Federal Tax Considerations and Retirement Plans Flashcards
Premiums
For individuals, premiums are considered a personal expense and are not deductible. They are paid with after-tax dollars. This establishes a cost basis in the policy for tax purposes
Cash Values
A cash value policy will experience increases in the cash value annually. Part is from the premium and part is from any interest or gains. The interest or gains are not taxable at the time they are credited to the policy.
Cost Recovery Rule.
Any earnings in the cash value are allowed to grow on a tax-deferred basis until one of the following events occurs:
The policy is surrendered
The policy is transferred for value (sold or assigned)
The policy ceases to meet the IRS definition of a life insurance contract
If the policyowner does sell, surrender, or withdraw funds from the policy, the difference between what is received and what had been paid in is taxed as ordinary income.
First In, First Out, or FIFO
When withdrawing cash from a cash value life insurance policy, the amount of withdrawals up to the policy’s basis will be tax free.
The Cost Basis
The Cost Basis is the amount of premiums paid into the policy less any dividends or withdrawals previously taken.
Policy Loans
If a policyowner takes out a loan against the cash value of a life insurance policy, the amount of the loan is not taxable
This is true even if the loan is larger than the amount of the premiums paid in. The loan is not taxed as long as the policy is in force.
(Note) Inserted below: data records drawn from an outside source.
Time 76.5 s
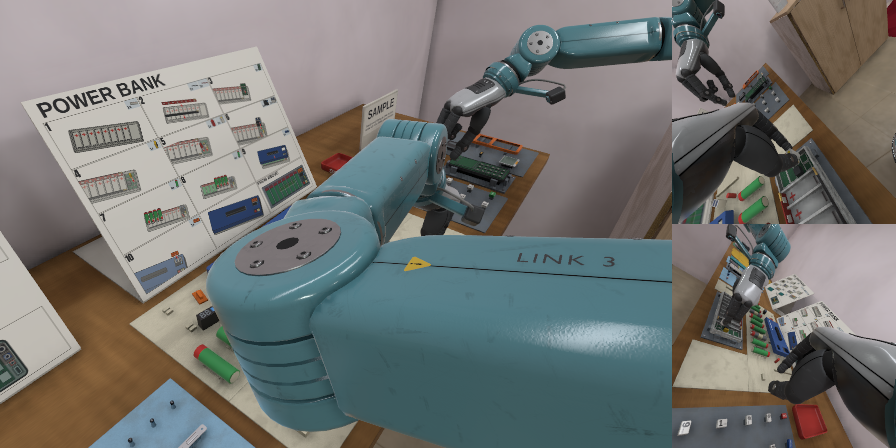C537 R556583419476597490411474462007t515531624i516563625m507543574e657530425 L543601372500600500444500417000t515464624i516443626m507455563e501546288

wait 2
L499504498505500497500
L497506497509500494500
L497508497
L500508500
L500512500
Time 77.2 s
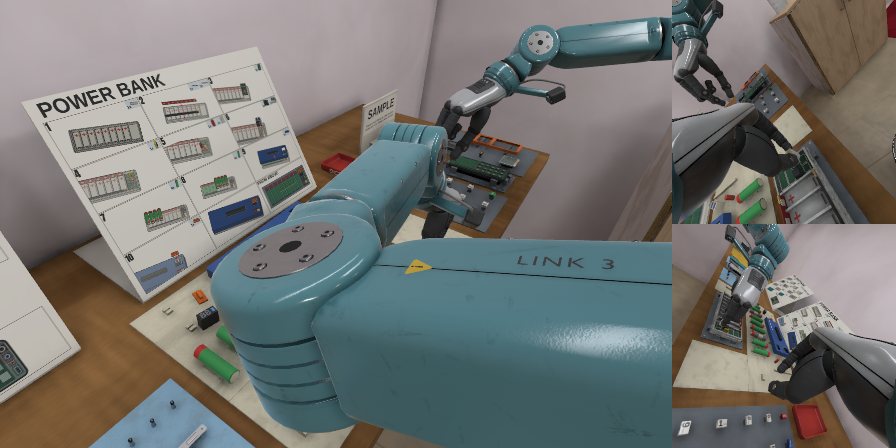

If the policy lapses with a loan outstanding, the excess over cost basis becomes taxable as ordinary income.
Dividends
The dividends themselves are not taxable since dividends are considered a return of unearned premium.
If dividends are left with the insurance company to earn interest, the interest is taxable as ordinary income in the year earned. If dividends received exceed the total premium paid for the life insurance policy, the excess dividends are then considered taxable income.
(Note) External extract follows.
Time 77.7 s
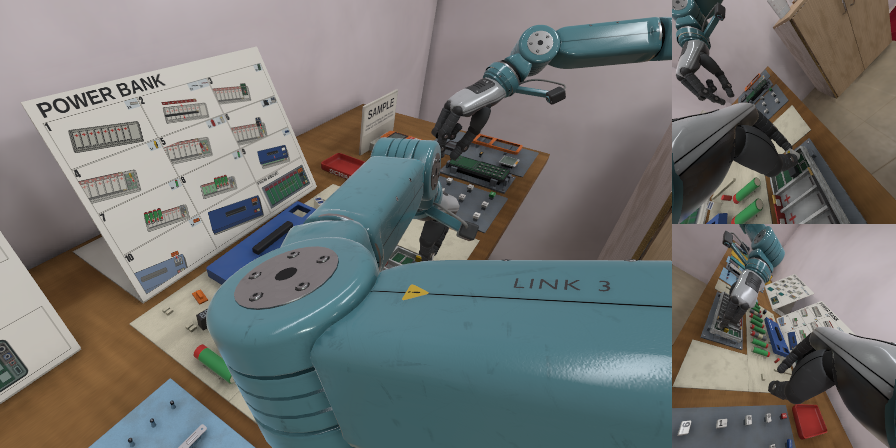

Death Benefit Proceeds (Claims)
The death benefit, or face amount, of the policy is generally not considered taxable income when paid as a lump sum death benefit to a named beneficiary.
If a settlement option is used instead of a lump sum payment, any interest or earnings component of each payment are considered taxable as ordinary income.
Estate Taxes and Benefits Included
Benefits may be included in the insured’s estate, either intentionally or by default.
The policyowner may name the estate as a beneficiary, or by default, if no beneficiary is living at the time of the insured’s death, the benefit will automatically be paid into the insured’s estate.
These values will be added to the amount in the estate and potentially be subject to federal estate taxes.